To improve your golf game, it’s vital that you take golf lessons. Golf is a sport that is almost impossible to learn without some sort of guidance. Luckily, there are golf experts around the country whose job it is to teach golf. By taking golf lessons, you can drastically improve your game in a relatively short amount of time. Taking golf lessons can be an expensive, time-consuming effort. And like any good or service that will cost money and require time, you should be careful before you buy.  Golf can be a really costly game to play and it is reasonable to assume that you have invested a fair amount of money in your equipment – golf clubs, golf bag, golf balls, golf clothing, golf cart etc; – therefore doesn’t it make common sense for you to learn how to use them to their advantage and improve your skills and capabilities?
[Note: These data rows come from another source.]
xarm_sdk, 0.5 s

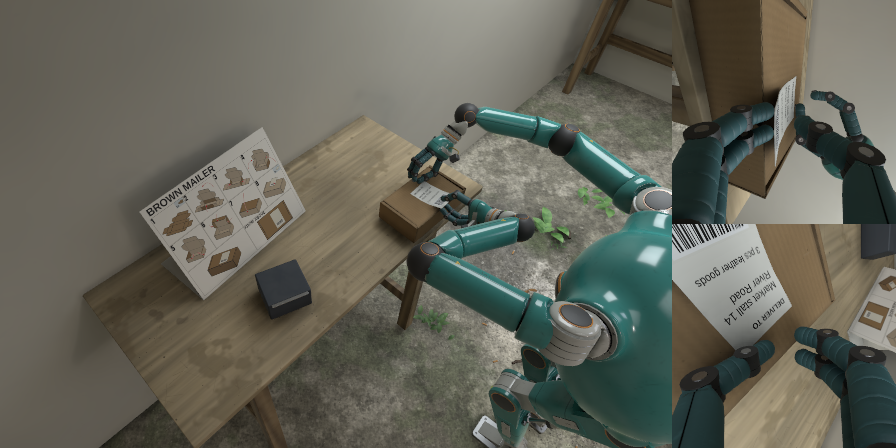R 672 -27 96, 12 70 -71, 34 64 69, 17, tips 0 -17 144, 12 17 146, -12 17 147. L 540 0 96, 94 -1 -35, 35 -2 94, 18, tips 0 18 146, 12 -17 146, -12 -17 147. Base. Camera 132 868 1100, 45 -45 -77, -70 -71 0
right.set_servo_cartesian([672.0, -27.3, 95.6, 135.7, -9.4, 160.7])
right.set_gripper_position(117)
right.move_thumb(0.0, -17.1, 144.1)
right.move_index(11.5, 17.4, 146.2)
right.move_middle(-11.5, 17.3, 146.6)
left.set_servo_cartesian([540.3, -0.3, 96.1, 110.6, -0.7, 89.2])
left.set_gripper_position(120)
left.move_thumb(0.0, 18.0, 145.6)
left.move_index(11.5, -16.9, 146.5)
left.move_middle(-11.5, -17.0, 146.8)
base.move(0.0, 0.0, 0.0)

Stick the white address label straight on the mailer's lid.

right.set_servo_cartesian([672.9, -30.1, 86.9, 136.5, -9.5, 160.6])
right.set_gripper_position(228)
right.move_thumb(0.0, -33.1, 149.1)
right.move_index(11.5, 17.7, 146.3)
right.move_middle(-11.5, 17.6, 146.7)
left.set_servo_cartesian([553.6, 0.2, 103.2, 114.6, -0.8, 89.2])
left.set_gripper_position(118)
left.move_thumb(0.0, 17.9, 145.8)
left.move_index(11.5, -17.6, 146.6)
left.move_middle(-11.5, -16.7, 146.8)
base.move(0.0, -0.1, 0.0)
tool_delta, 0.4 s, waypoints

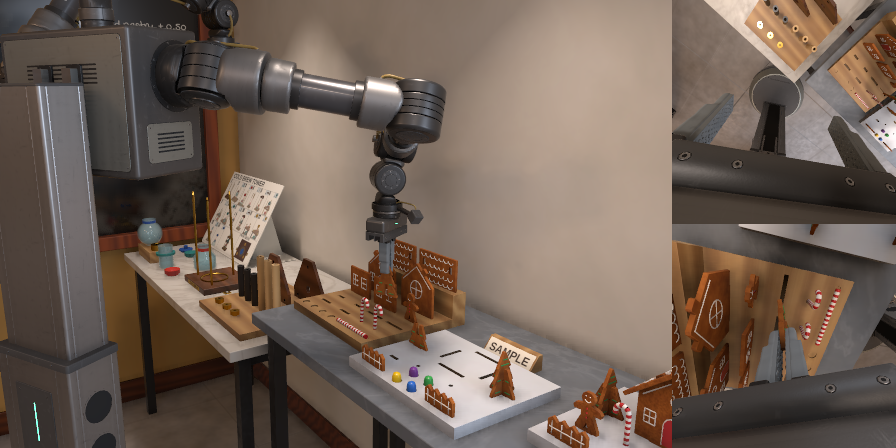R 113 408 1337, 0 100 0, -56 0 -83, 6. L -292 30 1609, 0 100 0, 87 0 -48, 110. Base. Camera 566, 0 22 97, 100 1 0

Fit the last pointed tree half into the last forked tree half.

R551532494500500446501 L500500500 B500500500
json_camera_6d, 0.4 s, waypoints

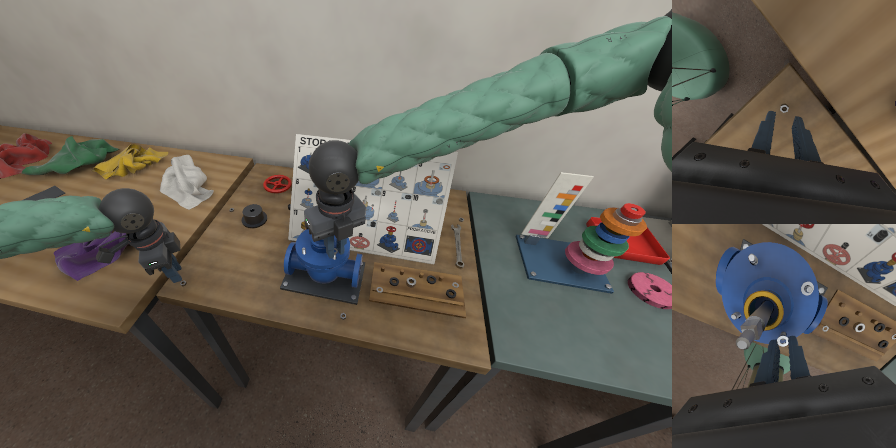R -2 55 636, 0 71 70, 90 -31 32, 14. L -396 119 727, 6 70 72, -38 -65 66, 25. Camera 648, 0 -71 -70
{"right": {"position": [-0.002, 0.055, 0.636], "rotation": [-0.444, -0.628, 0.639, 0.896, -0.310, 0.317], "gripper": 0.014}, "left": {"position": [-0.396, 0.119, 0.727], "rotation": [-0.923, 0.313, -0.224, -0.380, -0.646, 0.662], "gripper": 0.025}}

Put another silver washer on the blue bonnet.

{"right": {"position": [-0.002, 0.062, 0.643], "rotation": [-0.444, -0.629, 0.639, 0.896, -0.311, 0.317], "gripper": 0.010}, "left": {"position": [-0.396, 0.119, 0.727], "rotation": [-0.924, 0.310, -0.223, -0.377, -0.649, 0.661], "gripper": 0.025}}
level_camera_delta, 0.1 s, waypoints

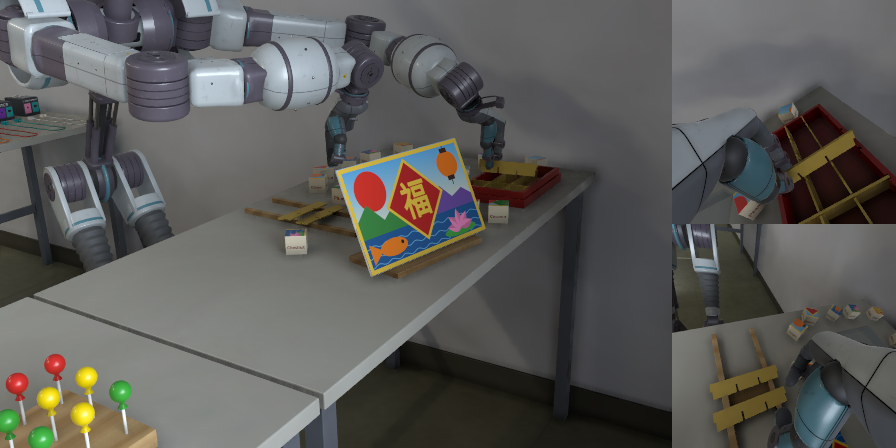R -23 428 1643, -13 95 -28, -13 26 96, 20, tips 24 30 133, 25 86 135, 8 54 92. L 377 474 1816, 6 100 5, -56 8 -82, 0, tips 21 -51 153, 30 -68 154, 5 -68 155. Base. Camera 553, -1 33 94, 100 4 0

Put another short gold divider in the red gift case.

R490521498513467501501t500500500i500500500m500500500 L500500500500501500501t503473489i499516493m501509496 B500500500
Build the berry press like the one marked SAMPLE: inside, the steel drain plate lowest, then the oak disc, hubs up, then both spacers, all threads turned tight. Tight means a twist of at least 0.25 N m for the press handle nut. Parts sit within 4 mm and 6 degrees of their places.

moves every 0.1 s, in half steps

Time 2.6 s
Visit The Craythorne Golf Club for golf lessons and other info. on golf.

The Craythorne Golf Club

What The Craythorne provides is a challenging parkland course which is easy walking with a selection of tight. Originally the design was a 9 hole layout which was re-routed in 1983 to become 18 holes. Not a great deal of investment was given to the course in its first 20 years and it wasn’t until the present owner, Tony Wright, took over that major changes were made. Over 5000 trees, 75,000 tonnes of soil, irrigation system, two ponds, 14 new tees and 5 new greens have been introduced in the past 10 years.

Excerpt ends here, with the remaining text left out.